Rumbolz, who has held the position since April 1, 2022, will receive a monthly cash compensation of $12,500. Additionally, he is eligible for a discretionary cash bonus of $50,000, contingent upon achieving specific goals set by the Board and provided he remains in his role through December 31, 2025. Equity compensation valued at approximately $205,000 is also part of the package, pending Compensation Committee approval and the successful closing of the proposed transaction under the Merger Agreement after the first anniversary of the grant date. If the transaction closes before the one-year mark, Rumbolz will retain a pro-rata portion of the equity award, with the remainder forfeited. With the company’s next earnings report due on March 21, 2025, InvestingPro subscribers can access detailed analysis and 8 additional ProTips about Everi’s financial outlook.
The agreement also includes non-competition and non-solicitation covenants lasting one and two years, respectively, post-employment.
This executive arrangement underlines Everi’s strategic continuity in leadership as the company navigates a significant merger. The information is based on a press release statement filed with the SEC.

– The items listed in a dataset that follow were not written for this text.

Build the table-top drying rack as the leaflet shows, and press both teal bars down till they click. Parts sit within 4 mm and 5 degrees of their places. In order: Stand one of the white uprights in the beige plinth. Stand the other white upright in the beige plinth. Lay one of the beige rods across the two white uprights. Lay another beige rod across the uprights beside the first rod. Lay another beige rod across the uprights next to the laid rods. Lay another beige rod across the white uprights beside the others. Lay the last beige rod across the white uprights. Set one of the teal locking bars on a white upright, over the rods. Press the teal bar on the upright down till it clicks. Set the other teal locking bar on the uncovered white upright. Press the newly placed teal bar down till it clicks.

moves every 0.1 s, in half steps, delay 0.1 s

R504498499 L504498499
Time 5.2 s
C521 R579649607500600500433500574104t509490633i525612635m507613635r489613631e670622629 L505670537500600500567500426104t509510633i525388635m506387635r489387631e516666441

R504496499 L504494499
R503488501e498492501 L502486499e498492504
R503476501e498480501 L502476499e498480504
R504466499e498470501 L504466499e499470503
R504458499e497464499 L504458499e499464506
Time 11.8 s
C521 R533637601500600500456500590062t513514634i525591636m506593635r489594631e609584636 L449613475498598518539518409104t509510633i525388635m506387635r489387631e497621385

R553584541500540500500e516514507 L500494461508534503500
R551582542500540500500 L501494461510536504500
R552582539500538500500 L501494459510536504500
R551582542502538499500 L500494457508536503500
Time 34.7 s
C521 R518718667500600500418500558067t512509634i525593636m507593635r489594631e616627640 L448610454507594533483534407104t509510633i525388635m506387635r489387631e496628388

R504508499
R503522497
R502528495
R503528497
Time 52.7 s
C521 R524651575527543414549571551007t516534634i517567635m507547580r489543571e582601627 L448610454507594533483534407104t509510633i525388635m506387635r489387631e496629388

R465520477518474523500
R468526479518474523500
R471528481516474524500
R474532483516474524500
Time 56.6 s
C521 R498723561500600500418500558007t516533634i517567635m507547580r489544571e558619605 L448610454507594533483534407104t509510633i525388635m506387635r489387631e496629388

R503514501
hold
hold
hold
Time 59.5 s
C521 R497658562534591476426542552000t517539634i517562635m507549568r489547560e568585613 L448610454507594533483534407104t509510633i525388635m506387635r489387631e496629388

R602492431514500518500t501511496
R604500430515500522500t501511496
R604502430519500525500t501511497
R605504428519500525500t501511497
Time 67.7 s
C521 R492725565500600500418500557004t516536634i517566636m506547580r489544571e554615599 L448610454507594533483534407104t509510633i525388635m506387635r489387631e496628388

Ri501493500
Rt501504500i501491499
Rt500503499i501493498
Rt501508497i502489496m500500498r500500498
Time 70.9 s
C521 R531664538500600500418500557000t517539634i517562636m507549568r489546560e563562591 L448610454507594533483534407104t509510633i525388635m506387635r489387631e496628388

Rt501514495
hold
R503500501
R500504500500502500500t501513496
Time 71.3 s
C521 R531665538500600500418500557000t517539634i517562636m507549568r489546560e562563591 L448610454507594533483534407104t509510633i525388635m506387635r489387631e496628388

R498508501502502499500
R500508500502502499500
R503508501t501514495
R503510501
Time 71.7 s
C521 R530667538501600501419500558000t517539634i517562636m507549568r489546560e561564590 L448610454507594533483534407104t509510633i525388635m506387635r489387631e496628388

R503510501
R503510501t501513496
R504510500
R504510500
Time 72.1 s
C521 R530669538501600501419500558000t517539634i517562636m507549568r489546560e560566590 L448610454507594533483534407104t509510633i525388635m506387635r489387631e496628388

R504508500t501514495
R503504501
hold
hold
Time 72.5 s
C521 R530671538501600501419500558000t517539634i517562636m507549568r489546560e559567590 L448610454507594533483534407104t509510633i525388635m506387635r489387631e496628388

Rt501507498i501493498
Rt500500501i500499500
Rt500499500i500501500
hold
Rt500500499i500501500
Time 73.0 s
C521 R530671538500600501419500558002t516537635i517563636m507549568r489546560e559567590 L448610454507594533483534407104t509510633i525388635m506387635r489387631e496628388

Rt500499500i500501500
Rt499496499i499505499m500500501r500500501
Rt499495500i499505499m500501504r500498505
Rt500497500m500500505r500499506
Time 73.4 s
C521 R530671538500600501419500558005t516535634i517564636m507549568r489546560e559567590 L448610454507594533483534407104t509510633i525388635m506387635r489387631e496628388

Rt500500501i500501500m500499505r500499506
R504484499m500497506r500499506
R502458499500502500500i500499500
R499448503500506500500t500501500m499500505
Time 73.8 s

In other recent news, Everi Holdings has been the subject of attention following the release of their fourth-quarter financials, which were made public in a 10-K filing. Stifel analysts have maintained their Hold rating on Everi’s shares, with a consistent price target of $14.25. The firm’s analysts made adjustments to their financial model for Everi, although the forecasted Adjusted EBITDA for fiscal years 2025 and 2026 remains largely unchanged. Stifel’s analysis suggests that the risks associated with Everi’s acquisition by Apollo are minimal. The acquisition, valued at $14.25 per share in cash, is expected to close in the third quarter of 2025. Everi’s stock is currently trading at a 4% gross spread to the offer price, which aligns with Stifel’s Hold rating. The price target set by Stifel corresponds with the cash offer proposed by Apollo. These recent developments provide investors with insights into Everi Holdings’ financial outlook and the anticipated acquisition.